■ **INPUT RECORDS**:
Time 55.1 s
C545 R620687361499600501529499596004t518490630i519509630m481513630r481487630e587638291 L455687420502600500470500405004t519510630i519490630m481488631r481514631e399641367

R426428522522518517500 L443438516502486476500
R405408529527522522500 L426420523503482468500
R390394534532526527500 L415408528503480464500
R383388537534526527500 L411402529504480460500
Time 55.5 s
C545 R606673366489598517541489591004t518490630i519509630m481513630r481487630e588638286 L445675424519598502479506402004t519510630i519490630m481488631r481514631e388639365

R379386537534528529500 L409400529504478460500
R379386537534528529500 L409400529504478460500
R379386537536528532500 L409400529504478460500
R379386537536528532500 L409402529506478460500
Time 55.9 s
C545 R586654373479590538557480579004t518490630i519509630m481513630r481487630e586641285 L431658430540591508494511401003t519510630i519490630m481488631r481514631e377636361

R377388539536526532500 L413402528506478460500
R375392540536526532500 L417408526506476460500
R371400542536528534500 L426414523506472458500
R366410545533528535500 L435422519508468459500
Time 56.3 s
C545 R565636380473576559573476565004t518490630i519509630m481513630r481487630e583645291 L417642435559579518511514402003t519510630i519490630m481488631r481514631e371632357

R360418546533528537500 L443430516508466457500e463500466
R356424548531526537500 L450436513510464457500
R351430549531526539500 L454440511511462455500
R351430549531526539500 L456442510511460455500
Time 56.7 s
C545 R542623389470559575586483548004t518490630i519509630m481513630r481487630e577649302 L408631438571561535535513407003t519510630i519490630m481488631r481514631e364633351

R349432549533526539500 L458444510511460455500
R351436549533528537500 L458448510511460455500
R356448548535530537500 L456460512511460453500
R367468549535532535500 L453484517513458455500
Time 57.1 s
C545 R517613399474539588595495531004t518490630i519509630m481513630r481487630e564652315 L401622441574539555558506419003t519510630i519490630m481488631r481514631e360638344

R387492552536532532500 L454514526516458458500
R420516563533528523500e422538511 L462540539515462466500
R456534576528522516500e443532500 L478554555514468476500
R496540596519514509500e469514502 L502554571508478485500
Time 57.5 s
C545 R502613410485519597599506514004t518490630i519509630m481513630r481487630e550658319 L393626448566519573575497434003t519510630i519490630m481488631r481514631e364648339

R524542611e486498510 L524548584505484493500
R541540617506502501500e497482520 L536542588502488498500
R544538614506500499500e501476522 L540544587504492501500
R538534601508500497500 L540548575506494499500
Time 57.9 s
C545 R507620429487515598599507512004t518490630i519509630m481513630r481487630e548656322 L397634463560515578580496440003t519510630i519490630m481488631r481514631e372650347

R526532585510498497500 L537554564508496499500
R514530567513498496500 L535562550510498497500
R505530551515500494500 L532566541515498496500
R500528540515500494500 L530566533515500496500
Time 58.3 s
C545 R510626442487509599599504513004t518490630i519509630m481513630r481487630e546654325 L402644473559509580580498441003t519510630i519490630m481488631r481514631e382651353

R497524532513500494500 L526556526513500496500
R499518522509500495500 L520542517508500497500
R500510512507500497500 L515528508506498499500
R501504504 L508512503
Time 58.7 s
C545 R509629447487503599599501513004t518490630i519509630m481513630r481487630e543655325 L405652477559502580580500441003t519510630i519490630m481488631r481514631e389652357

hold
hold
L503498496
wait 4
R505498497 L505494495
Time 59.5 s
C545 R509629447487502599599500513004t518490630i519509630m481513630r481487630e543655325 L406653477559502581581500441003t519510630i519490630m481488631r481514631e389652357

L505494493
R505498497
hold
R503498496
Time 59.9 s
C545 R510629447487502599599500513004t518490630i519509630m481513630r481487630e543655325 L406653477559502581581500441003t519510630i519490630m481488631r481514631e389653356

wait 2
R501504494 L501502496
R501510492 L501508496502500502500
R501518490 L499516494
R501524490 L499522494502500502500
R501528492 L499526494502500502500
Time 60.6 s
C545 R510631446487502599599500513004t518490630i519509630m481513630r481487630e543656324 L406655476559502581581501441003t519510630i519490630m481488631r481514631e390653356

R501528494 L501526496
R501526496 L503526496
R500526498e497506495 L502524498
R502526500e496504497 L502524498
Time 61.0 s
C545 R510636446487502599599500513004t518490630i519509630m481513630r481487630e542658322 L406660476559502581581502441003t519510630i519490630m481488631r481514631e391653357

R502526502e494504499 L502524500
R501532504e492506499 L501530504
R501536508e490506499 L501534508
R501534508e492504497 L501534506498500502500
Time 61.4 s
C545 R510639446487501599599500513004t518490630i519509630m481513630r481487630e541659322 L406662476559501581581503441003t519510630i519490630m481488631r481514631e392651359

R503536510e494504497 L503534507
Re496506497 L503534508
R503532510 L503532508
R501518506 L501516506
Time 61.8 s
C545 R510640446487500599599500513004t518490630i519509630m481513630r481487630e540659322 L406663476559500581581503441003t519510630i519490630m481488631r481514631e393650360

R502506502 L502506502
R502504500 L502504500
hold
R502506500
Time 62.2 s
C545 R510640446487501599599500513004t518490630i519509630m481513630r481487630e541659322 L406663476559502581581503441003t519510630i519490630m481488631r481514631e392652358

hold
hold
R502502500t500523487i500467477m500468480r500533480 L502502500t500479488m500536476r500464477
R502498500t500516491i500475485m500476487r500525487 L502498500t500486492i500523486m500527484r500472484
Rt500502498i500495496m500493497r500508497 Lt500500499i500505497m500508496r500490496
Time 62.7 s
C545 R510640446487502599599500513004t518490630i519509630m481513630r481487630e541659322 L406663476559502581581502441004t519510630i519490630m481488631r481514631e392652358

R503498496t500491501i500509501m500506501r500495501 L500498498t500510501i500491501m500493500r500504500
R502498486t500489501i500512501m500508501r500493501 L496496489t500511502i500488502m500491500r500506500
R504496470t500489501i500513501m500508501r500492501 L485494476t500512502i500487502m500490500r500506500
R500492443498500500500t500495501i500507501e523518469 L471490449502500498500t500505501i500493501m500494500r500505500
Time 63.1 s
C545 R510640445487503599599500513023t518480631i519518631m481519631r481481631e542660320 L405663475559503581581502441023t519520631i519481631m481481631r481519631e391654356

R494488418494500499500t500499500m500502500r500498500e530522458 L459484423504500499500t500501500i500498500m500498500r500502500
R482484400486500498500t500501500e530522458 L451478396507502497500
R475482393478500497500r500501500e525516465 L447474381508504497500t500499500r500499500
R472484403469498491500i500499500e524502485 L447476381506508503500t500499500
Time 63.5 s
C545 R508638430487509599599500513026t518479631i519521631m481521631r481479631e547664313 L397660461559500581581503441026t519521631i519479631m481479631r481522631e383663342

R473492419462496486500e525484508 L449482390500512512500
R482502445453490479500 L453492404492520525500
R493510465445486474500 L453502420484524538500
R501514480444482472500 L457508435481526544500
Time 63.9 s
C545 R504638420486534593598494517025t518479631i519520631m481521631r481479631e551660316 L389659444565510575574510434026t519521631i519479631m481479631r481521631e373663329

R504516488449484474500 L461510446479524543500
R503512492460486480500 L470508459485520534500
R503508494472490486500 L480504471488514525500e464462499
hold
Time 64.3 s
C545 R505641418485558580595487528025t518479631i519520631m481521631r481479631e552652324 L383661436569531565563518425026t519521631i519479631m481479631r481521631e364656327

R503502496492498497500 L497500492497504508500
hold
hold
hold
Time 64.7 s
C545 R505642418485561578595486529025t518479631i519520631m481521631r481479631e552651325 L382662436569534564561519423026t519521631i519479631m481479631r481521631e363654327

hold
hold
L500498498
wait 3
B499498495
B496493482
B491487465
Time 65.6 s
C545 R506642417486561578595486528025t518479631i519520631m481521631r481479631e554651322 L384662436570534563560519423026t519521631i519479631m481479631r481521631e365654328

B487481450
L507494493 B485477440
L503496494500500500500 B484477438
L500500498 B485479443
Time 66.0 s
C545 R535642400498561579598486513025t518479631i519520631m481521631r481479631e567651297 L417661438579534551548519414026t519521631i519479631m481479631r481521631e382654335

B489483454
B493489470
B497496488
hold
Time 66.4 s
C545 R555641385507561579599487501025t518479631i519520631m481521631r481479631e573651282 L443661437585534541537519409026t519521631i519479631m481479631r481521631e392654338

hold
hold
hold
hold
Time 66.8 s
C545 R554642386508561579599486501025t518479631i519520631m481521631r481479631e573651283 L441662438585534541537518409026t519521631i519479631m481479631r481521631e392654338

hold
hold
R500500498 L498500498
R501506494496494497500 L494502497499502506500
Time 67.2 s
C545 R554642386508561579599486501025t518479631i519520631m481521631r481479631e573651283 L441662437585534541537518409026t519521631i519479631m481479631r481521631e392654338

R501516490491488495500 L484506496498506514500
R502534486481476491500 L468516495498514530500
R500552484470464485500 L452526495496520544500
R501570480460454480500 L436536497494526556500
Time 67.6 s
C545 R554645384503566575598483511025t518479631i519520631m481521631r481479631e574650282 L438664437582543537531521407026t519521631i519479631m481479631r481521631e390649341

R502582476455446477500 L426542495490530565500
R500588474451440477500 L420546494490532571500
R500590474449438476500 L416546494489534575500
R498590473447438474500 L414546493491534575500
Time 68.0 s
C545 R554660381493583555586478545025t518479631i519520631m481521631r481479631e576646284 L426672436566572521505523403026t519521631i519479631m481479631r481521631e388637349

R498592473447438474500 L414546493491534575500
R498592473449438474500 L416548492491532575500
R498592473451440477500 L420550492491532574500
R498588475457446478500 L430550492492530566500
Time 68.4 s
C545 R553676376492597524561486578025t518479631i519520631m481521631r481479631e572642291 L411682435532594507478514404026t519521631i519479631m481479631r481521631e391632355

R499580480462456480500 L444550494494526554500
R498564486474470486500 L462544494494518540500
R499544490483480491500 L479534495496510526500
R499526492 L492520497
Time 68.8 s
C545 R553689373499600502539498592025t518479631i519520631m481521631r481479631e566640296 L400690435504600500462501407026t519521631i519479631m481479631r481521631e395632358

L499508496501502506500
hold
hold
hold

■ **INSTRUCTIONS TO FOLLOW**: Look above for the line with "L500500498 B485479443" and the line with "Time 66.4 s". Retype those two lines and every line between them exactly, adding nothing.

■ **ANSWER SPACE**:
L500500498 B485479443
Time 66.0 s
C545 R535642400498561579598486513025t518479631i519520631m481521631r481479631e567651297 L417661438579534551548519414026t519521631i519479631m481479631r481521631e382654335

B489483454
B493489470
B497496488
hold
Time 66.4 s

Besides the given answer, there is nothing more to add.